CROSS REFERENCE TO RELATED APPLICATION

This application is a divisional application of U.S. patent application Ser. No. 10/051,982 filed Jan. 15, 2002 now U.S. Pat. No. 6,739,948.

BACKGROUND OF THE INVENTION

1. Field of the Invention

The present invention relates generally to tape head polishing devices and methods, and more particularly to a tape head polishing device and method in which the motion of the polishing medium motion is synchronized with the tape head motion.
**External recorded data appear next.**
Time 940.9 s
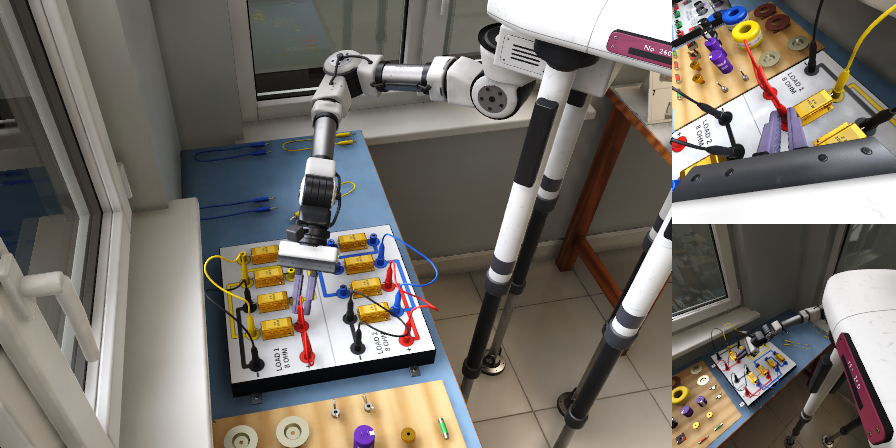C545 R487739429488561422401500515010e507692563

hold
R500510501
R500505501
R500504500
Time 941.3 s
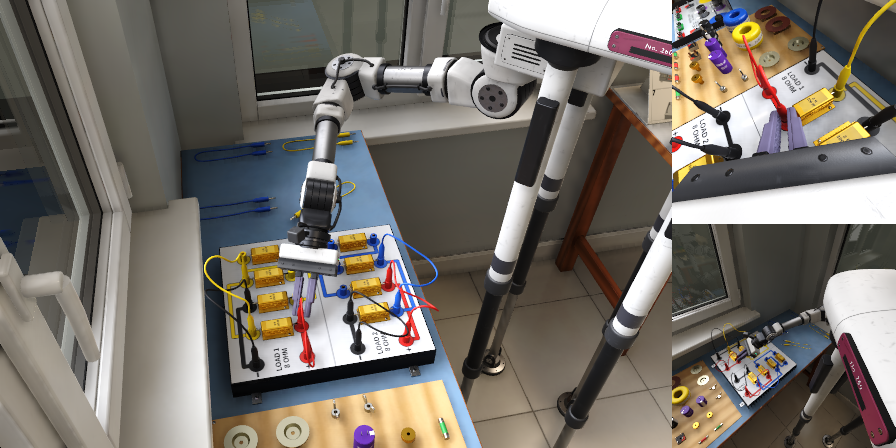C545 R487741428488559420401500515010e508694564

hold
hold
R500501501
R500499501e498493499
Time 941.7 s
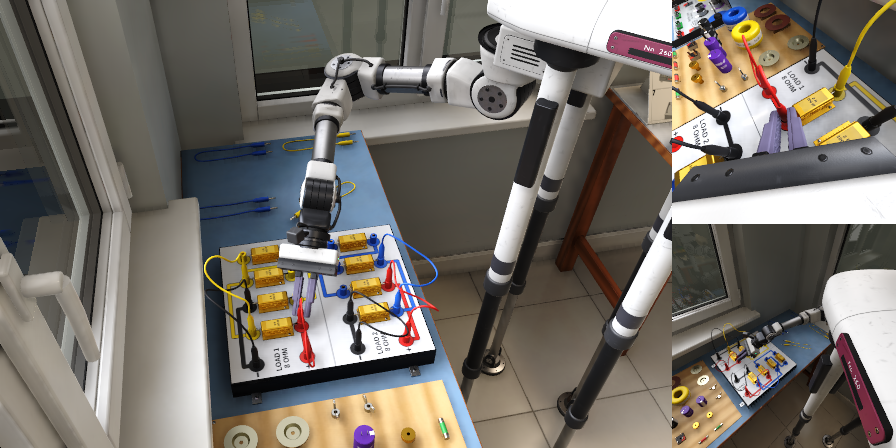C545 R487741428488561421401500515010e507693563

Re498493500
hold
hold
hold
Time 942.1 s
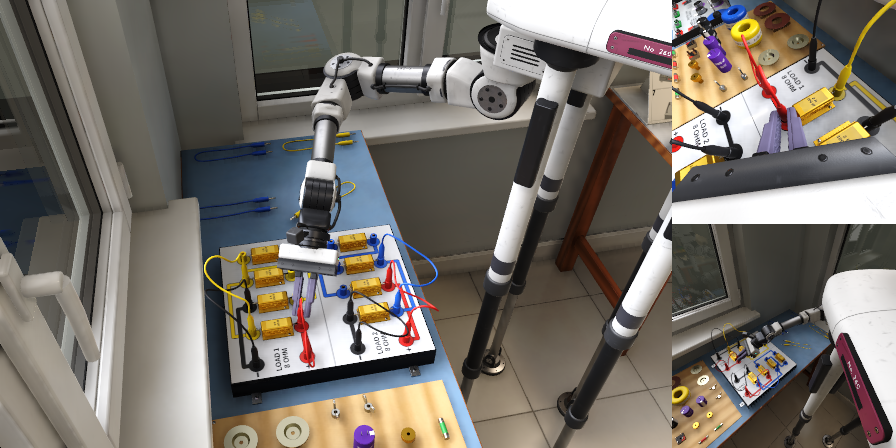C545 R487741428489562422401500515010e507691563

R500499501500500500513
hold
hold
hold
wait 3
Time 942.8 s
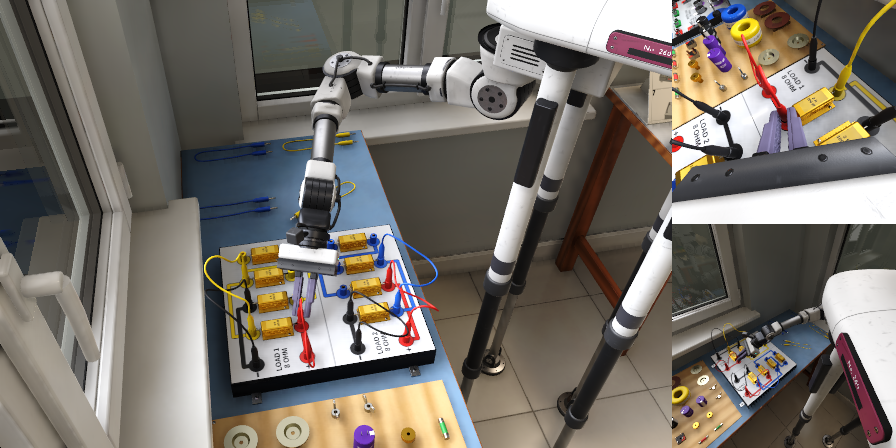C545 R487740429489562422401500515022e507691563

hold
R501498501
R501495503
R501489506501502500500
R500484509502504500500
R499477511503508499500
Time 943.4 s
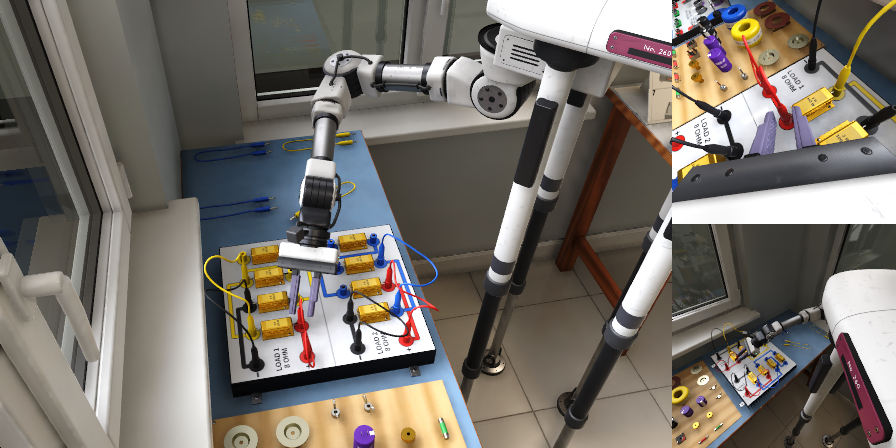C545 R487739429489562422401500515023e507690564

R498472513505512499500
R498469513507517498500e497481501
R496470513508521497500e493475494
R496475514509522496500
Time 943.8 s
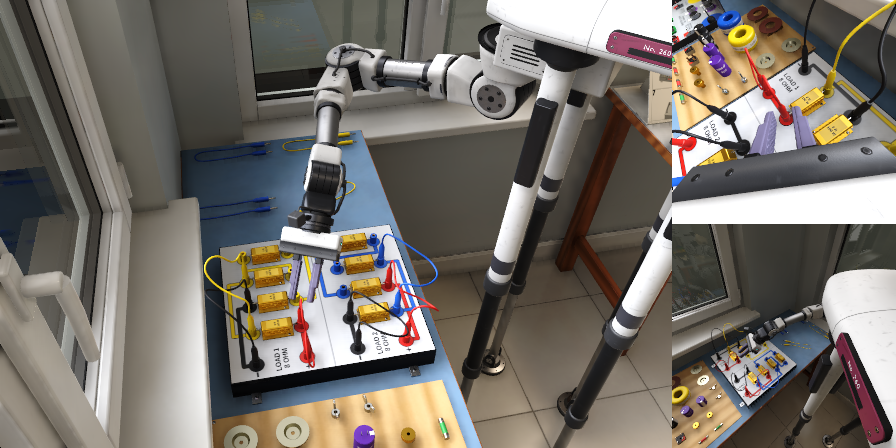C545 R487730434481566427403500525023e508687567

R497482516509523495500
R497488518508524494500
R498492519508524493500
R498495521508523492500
2. Description of the Prior Art

Recording heads for tape drives, hereinafter referred to as tape heads, are fabricated on wafer substrates utilizing photolithographic and thin film fabrication techniques, as are well known to those skilled in the art. Following the slicing of the wafers, the sensor head surface of the tape head is generally ground and lapped. A problem that often occurs during this lapping process is that the ductile metal of the magnetic shields of the tape head can be smeared across the insulation layers of the tape head to make contact with the sensor elements of the head, thus creating electrical shorts which will compromise the performance of the device. A tape head polishing step is generally next conducted, typically utilizing a diamond polishing tape or other polishing medium, in an attempt to remove the smears and to provide a final polished surface to the head. However, the prior art tape head polishing process has not been entirely successful in removing the smears, and tape heads are produced having smears that cause electrical shorts which degrade the performance of the tape heads. A need therefore exists for a tape head polishing device and method which will polish the tape head in a manner that substantially removes the smears, such that the problem of electrical shorts in the fabricated tape heads is diminished.

SUMMARY OF THE INVENTION

In the tape head polishing method of the present invention the tape head is moved orthogonally to the polishing medium direction of motion during polishing. While the typical polishing medium is a diamond polishing tape, the present invention is not to be so limited; however, for simplicity, the polishing medium shall be inclusively referred to herebelow as a polishing tape. The polishing tape motion is synchronized with the tape head motion, such that the polishing tape is held stationary when the tape head motion is stationary, and the polishing tape is moved when the tape head motion is approximately at a maximum velocity. The tape head velocity V_H and the polishing tape velocity V_T during the tape motion are generally related by the equation V_T≦V_H Tan φ, where Tan φ=W/L, where W is the width of an insulation layer fabricated between a magnetic shield and a tape head sensor element, and L is the length of a sensor element.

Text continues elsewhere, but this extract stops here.